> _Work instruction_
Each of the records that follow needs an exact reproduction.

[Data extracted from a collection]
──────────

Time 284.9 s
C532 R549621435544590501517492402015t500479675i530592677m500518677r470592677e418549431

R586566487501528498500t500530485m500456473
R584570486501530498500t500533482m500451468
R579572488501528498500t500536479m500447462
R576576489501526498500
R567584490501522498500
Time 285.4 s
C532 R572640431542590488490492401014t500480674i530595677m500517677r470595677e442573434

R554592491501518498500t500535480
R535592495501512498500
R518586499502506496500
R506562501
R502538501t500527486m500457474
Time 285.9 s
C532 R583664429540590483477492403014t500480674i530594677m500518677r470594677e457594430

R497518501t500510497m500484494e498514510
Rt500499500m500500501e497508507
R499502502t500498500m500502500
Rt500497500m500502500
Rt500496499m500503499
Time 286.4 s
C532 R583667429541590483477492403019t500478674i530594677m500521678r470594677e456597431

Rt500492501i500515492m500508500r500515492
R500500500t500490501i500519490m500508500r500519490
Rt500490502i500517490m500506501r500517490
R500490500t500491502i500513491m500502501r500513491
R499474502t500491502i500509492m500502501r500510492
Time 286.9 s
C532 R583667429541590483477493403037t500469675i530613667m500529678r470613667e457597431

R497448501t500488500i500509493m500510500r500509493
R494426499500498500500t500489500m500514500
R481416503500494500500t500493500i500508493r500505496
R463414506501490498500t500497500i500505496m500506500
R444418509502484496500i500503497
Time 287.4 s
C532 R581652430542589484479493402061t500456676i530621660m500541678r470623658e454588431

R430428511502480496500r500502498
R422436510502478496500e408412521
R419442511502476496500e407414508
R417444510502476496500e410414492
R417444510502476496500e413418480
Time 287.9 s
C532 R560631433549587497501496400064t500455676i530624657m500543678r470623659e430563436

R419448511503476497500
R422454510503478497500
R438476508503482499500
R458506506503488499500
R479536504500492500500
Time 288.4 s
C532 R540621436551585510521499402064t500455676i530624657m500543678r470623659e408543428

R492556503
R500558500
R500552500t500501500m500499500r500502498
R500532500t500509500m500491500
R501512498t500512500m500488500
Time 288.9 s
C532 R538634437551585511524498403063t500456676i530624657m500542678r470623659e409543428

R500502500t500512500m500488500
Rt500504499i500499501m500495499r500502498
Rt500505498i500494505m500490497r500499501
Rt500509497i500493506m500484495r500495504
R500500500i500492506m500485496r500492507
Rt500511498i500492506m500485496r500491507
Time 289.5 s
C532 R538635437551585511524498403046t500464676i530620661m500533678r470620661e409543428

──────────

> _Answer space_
Time 284.9 s
C532 R549621435544590501517492402015t500479675i530592677m500518677r470592677e418549431

R586566487501528498500t500530485m500456473
R584570486501530498500t500533482m500451468
R579572488501528498500t500536479m500447462
R576576489501526498500
R567584490501522498500
Time 285.4 s
C532 R572640431542590488490492401014t500480674i530595677m500517677r470595677e442573434

R554592491501518498500t500535480
R535592495501512498500
R518586499502506496500
R506562501
R502538501t500527486m500457474
Time 285.9 s
C532 R583664429540590483477492403014t500480674i530594677m500518677r470594677e457594430

R497518501t500510497m500484494e498514510
Rt500499500m500500501e497508507
R499502502t500498500m500502500
Rt500497500m500502500
Rt500496499m500503499
Time 286.4 s
C532 R583667429541590483477492403019t500478674i530594677m500521678r470594677e456597431

Rt500492501i500515492m500508500r500515492
R500500500t500490501i500519490m500508500r500519490
Rt500490502i500517490m500506501r500517490
R500490500t500491502i500513491m500502501r500513491
R499474502t500491502i500509492m500502501r500510492
Time 286.9 s
C532 R583667429541590483477493403037t500469675i530613667m500529678r470613667e457597431

R497448501t500488500i500509493m500510500r500509493
R494426499500498500500t500489500m500514500
R481416503500494500500t500493500i500508493r500505496
R463414506501490498500t500497500i500505496m500506500
R444418509502484496500i500503497
Time 287.4 s
C532 R581652430542589484479493402061t500456676i530621660m500541678r470623658e454588431

R430428511502480496500r500502498
R422436510502478496500e408412521
R419442511502476496500e407414508
R417444510502476496500e410414492
R417444510502476496500e413418480
Time 287.9 s
C532 R560631433549587497501496400064t500455676i530624657m500543678r470623659e430563436

R419448511503476497500
R422454510503478497500
R438476508503482499500
R458506506503488499500
R479536504500492500500
Time 288.4 s
C532 R540621436551585510521499402064t500455676i530624657m500543678r470623659e408543428

R492556503
R500558500
R500552500t500501500m500499500r500502498
R500532500t500509500m500491500
R501512498t500512500m500488500
Time 288.9 s
C532 R538634437551585511524498403063t500456676i530624657m500542678r470623659e409543428

R500502500t500512500m500488500
Rt500504499i500499501m500495499r500502498
Rt500505498i500494505m500490497r500499501
Rt500509497i500493506m500484495r500495504
R500500500i500492506m500485496r500492507
Rt500511498i500492506m500485496r500491507
Time 289.5 s
C532 R538635437551585511524498403046t500464676i530620661m500533678r470620661e409543428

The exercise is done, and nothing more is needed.